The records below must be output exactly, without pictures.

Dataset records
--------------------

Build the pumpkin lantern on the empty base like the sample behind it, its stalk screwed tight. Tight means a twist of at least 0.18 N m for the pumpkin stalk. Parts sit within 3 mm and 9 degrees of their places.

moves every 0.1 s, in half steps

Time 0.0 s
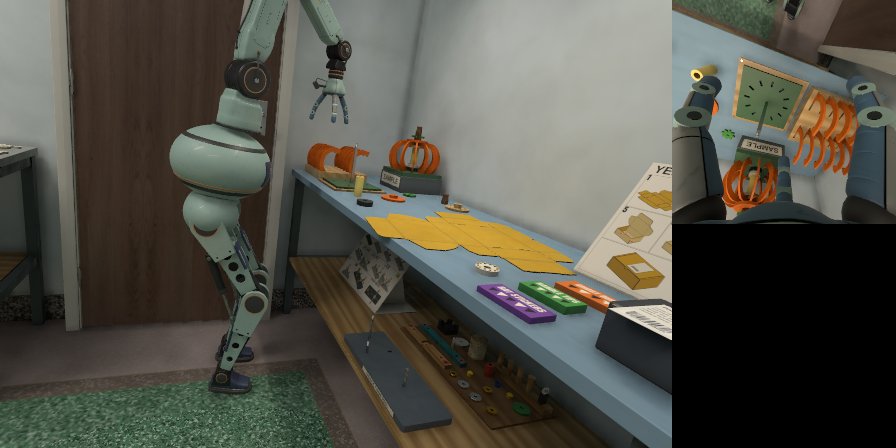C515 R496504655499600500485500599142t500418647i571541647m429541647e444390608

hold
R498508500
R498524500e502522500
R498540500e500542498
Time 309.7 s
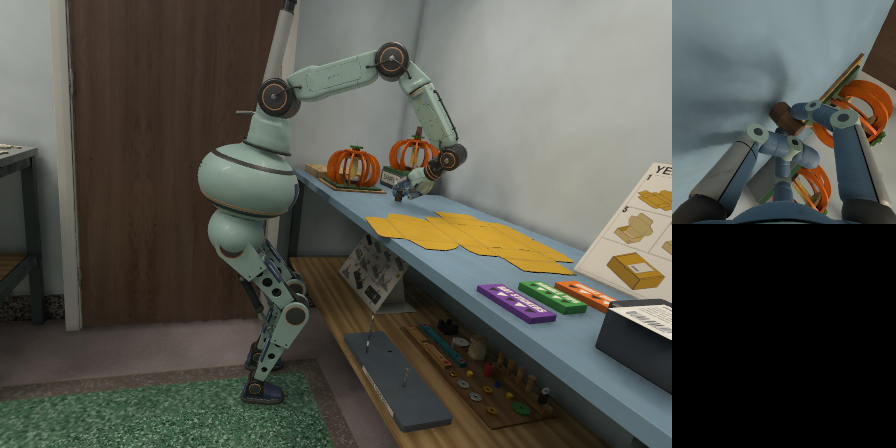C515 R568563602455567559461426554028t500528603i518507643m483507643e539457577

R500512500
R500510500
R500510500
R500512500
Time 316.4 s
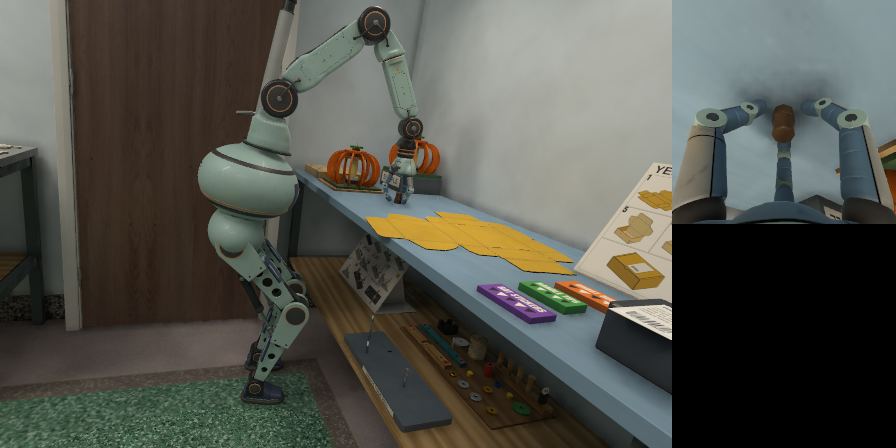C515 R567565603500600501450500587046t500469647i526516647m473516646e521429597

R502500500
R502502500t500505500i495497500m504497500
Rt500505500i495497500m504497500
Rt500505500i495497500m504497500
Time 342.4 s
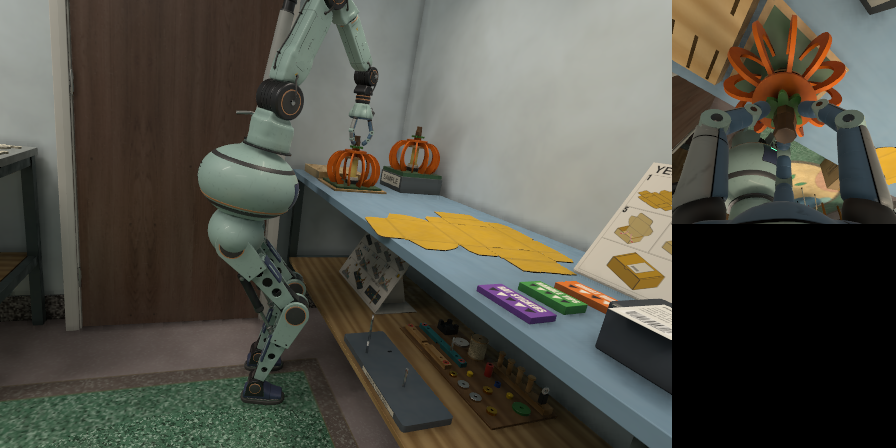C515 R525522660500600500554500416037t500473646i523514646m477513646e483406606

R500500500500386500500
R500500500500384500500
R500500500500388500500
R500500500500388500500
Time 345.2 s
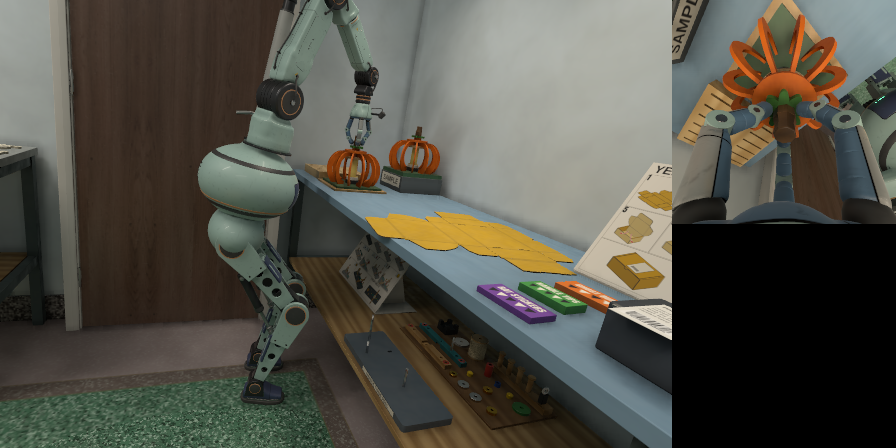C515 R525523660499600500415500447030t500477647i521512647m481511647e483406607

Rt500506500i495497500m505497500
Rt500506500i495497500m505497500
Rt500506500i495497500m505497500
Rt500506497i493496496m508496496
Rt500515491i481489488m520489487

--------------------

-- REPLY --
Build the pumpkin lantern on the empty base like the sample behind it, its stalk screwed tight. Tight means a twist of at least 0.18 N m for the pumpkin stalk. Parts sit within 3 mm and 9 degrees of their places.

moves every 0.1 s, in half steps

Time 0.0 s
C515 R496504655499600500485500599142t500418647i571541647m429541647e444390608

hold
R498508500
R498524500e502522500
R498540500e500542498
Time 309.7 s
C515 R568563602455567559461426554028t500528603i518507643m483507643e539457577

R500512500
R500510500
R500510500
R500512500
Time 316.4 s
C515 R567565603500600501450500587046t500469647i526516647m473516646e521429597

R502500500
R502502500t500505500i495497500m504497500
Rt500505500i495497500m504497500
Rt500505500i495497500m504497500
Time 342.4 s
C515 R525522660500600500554500416037t500473646i523514646m477513646e483406606

R500500500500386500500
R500500500500384500500
R500500500500388500500
R500500500500388500500
Time 345.2 s
C515 R525523660499600500415500447030t500477647i521512647m481511647e483406607

Rt500506500i495497500m505497500
Rt500506500i495497500m505497500
Rt500506500i495497500m505497500
Rt500506497i493496496m508496496
Rt500515491i481489488m520489487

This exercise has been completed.